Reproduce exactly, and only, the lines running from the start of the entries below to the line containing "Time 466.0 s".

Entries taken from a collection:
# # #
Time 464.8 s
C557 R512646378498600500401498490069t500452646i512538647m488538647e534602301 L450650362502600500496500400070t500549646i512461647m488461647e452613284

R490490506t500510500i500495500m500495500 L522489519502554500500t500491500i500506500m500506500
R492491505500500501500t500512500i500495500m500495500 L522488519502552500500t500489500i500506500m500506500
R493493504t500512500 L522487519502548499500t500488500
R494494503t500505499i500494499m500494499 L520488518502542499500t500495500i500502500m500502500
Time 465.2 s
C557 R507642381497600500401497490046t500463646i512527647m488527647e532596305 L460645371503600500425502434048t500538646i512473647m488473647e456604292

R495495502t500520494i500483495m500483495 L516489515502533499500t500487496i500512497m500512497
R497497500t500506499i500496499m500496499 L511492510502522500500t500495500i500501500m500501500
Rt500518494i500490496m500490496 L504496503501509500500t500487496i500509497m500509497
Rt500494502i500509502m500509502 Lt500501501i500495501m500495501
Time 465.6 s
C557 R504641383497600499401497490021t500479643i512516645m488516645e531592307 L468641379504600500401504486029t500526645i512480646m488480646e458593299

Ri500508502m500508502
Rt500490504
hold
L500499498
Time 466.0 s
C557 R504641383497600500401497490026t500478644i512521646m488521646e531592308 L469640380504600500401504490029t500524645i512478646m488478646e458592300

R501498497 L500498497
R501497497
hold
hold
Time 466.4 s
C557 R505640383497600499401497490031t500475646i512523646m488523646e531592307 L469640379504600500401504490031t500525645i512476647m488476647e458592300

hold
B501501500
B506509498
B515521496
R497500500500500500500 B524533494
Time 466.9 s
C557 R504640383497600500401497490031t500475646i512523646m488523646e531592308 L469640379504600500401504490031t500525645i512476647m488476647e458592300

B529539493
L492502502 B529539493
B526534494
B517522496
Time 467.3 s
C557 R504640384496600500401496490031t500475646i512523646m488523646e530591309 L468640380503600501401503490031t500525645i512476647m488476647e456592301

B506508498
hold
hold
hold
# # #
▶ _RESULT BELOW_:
Time 464.8 s
C557 R512646378498600500401498490069t500452646i512538647m488538647e534602301 L450650362502600500496500400070t500549646i512461647m488461647e452613284

R490490506t500510500i500495500m500495500 L522489519502554500500t500491500i500506500m500506500
R492491505500500501500t500512500i500495500m500495500 L522488519502552500500t500489500i500506500m500506500
R493493504t500512500 L522487519502548499500t500488500
R494494503t500505499i500494499m500494499 L520488518502542499500t500495500i500502500m500502500
Time 465.2 s
C557 R507642381497600500401497490046t500463646i512527647m488527647e532596305 L460645371503600500425502434048t500538646i512473647m488473647e456604292

R495495502t500520494i500483495m500483495 L516489515502533499500t500487496i500512497m500512497
R497497500t500506499i500496499m500496499 L511492510502522500500t500495500i500501500m500501500
Rt500518494i500490496m500490496 L504496503501509500500t500487496i500509497m500509497
Rt500494502i500509502m500509502 Lt500501501i500495501m500495501
Time 465.6 s
C557 R504641383497600499401497490021t500479643i512516645m488516645e531592307 L468641379504600500401504486029t500526645i512480646m488480646e458593299

Ri500508502m500508502
Rt500490504
hold
L500499498
Time 466.0 s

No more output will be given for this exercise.